One of the key aspects of Shadforths’ philosophy is independence of ownership, taking its origin from the breakaway from HSBC some four years ago.

“The business is fiercely independent in ensuring no links with fund managers,” Bedding says.

However, ethics is probably the overriding philosophy of the business and this relates to the core values of the business, including the quality of service and advice, maintaining client interest as paramount, client confidentiality, trustworthiness and reliability.

Bedding says these values have been particularly important in a small market such as Tasmania.

“You need to be absolutely ruthless in looking after your clients. If you make an error, everyone knows about it.”

He says the ethical and educational standards of Shadforths have been recognised in the number of awards given to his staff over the past few years.

The accolades include two Shadforths advisers who topped Australia in their Diploma of Financial Planning studies, with another two advisers named byPersonalInvestorsMasterclass 2002 in the top 50 certified financial planners in the country.

“We have won many national awards over the years and this has resulted in the company being regarded as a leading firm in the industry throughout Australia,” Bedding says.

He says this commitment to high educational standards has its history in the firm’s original culture, where employees were recruited mostly from the accounting profession.

Today, the minimum educational standard at Shadforths is a Certified Financial Planning qualification, with every employee typically having an undergraduate degree.

The business has also established a three-year trainee structure for graduates, and currently has 12 paraplanners and trainee advisers that are viewed as the future of the business.

An associate program was introduced two years ago, enabling senior staff to buy shares in the company, with some 12 staff participating in the first share issue.

Uncharacteristically for many planning offices, Shadforths retains its staff for long periods of time. Currently it has 15 staff who have been with the business for longer than 10 years.

While Bedding attributes this partly to the lack of opportunities available in Tasmania, he says the business has worked hard to retain its staff.

“We have put definite structures in place. Three years ago we introduced a profit-share scheme, where we split the profit share equally among employees,” he says.

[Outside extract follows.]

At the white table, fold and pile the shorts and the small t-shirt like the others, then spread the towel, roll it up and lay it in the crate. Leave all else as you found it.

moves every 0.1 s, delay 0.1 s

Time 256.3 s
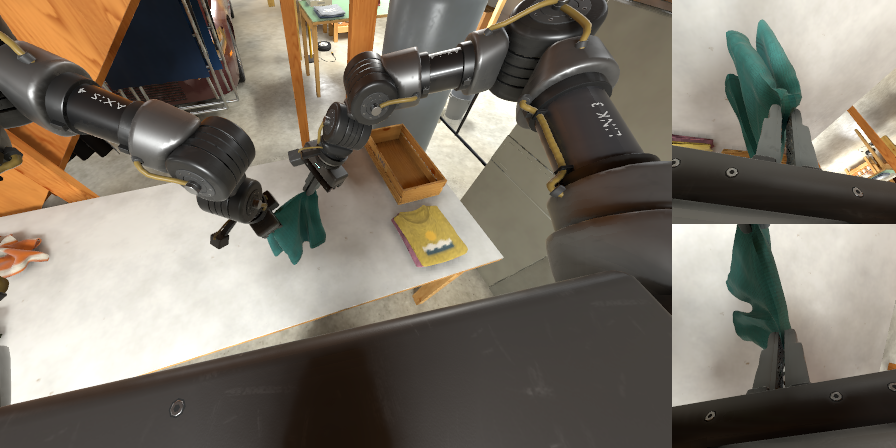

While Shadforths has put itself in a strong position locally before going national, Bedding says the market space it has filled in the Tasmanian market will not be so easy to replicate in other states.

“We are relatively large compared to the size of the market [in Tasmania]. We haven’t had to differentiate as much as on the mainland.”

Shadforths target market in Tasmania has been slanted towards the older end of the market, the 45-year-plus age group. In terms of net worth, the firm has predominantly targeted the mid to high-end of the market.

Bedding says incorporating this mid-end market means Shadforths has been able to capture opportunities that other planning offices only focusing on high-net-worth clients may have been missing.